Todos aplaudem de pé, naturalmente aplaudem uma cena do espectáculo, modesta no contexto global da peça, mas inconcebivelmente bem representada.
Os actores, com uma humildade forçada, agradecem. Um deles, comovido, reconheceria mais tarde que ficou com “um aperto no coração” por ter incorporado tão veementemente o papel de rei que foi forçado a sacrificar muitos dos seus súbditos para salvar o reino. Um outro, que desempenhou o papel do tesoureiro da corte, afiançaria que passou algumas noites sem dormir, porque tinha de explicar ao povo as severas medidas decididas pelo monarca. – Foram grandes actores a viver intensamente os papéis que desempenharam.
À saída do teatro, a felicidade estampa-se nos semblantes dos espectadores, e os seus olhos sorriem de prazer, enquanto se dirigem para as reluzentes viaturas que os aguardam.
Mas que peça é esta que tanto agradou?
É uma história banal, antiga, inalterável ao longo dos séculos. É a história de um governante que se impõe ao seu povo como um pai, um amigo. É idolatrado, porque de tempos a tempos organiza arraiais e festas populares e distribui alguns animais da sua propriedade e suficientes barris de vinho das suas adegas ao povo. Nesses dias, todos se divertem, todos comem e todos bebem, como se a sua vida fosse uma festa. Contudo, sob a capa de benemérito, o rei aproveita-se do reconhecimento dos humildes e impõe-lhe sacrifícios cada vez maiores. Inexplicavelmente, o povo continua a adorá-lo.
A cena que tanto agrado provocou, mostra o governante numa das varandas do palácio, acompanhado da sua faustosa corte, falando ao povo. Entre os contínuos louvores e os gritos de exaltação, mal se ouvem as suas palavras, que diz:
“Meu povo, comei e bebei, a festa é vossa. Sabeis que vos adoro como se fosseis meus filhos, e sei que sois vós a força e a riqueza deste reino. Se não vos dou mais, é porque nada mais tenho para vos dar.

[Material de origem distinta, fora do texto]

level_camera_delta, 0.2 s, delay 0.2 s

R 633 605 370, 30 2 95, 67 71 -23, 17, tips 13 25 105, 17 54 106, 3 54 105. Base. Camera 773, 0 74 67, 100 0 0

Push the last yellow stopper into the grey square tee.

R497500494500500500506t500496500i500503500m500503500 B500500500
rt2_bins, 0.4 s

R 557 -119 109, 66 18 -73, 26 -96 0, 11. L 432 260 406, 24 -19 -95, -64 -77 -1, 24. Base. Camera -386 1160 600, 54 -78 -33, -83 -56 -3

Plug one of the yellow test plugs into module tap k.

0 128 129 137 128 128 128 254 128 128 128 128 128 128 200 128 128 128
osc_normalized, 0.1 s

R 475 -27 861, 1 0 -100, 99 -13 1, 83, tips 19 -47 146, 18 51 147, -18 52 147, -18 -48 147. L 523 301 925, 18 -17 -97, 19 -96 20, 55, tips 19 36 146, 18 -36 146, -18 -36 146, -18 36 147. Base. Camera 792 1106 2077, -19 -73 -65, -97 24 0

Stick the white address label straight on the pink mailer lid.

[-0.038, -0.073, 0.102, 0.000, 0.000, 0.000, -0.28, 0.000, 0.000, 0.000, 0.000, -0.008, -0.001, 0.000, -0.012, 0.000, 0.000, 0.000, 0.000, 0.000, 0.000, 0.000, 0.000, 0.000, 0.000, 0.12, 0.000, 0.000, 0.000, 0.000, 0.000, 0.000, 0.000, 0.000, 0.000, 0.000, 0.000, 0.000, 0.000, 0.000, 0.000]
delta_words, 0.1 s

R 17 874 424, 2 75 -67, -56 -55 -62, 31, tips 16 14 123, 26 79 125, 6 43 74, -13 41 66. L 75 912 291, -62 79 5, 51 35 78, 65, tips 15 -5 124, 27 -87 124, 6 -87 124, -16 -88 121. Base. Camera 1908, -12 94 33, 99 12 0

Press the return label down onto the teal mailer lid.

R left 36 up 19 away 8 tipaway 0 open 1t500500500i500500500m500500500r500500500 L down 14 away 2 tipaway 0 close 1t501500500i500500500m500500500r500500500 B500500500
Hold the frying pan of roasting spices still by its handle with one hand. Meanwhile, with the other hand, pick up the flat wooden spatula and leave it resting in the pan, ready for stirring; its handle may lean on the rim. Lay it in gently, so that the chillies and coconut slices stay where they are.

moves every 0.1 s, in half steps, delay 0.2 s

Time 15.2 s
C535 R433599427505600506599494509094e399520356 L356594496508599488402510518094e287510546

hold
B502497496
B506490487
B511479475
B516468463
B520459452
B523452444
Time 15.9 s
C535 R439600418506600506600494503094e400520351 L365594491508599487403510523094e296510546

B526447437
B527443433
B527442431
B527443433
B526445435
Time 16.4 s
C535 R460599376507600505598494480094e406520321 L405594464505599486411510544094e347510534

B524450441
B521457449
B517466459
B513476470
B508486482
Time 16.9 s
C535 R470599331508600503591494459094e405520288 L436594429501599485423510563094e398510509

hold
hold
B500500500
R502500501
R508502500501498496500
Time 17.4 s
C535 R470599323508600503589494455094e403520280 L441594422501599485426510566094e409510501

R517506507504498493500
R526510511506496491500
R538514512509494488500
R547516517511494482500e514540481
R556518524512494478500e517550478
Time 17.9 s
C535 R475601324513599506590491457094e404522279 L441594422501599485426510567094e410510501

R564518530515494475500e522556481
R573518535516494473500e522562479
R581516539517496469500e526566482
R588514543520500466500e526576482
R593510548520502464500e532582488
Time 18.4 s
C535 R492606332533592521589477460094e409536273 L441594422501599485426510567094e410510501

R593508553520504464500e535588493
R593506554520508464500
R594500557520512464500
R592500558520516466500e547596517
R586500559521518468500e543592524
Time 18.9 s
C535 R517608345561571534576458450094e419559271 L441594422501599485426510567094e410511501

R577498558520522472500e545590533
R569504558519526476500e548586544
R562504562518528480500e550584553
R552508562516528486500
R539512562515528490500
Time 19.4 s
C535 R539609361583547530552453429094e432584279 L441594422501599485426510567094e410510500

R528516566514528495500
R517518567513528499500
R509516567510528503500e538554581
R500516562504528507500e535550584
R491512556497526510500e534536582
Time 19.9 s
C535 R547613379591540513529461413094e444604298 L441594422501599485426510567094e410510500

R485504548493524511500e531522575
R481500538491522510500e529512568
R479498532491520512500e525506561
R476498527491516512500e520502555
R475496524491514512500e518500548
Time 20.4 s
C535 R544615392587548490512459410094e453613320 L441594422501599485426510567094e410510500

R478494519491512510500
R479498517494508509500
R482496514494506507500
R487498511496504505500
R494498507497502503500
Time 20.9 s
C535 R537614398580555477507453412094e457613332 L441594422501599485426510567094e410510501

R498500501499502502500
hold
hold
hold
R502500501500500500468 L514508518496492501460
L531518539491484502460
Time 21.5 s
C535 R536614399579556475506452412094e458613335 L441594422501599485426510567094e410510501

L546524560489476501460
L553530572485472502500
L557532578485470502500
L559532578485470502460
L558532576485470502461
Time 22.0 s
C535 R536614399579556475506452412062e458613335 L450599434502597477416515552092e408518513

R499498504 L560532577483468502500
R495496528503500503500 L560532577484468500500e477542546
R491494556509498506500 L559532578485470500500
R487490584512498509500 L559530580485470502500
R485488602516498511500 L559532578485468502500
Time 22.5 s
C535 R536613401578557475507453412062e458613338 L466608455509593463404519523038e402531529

Como sabeis a última guerra que travámos com os nossos inimigos, custou-nos imensas vidas e exauriu completamente os nossos cofres. Agora, passado tão pouco tempo, voltámos a ter os nossos castelos ameaçados e temos de nos defender. Precisamos de fazer armas, e de encher os nossos celeiros para sermos fortes. É preciso que todos se sacrifiquem e que contribuam com tudo o que puderem e tiverem, seja em armas, animais, colheitas, homens, e anéis (sabeis bem que é preferível perder um anel para uma boa causa, que perder um dedo!). Como este é um momento particularmente difícil, todos terão de colaborar. Aqueles que se recusarem serão severamente punidos pela minha guarda, e eu não quero que os meus filhos sofram, por isso sei que todos se despojarão de boa e livre vontade dos bens que possuam para ajudar o reino em perigo.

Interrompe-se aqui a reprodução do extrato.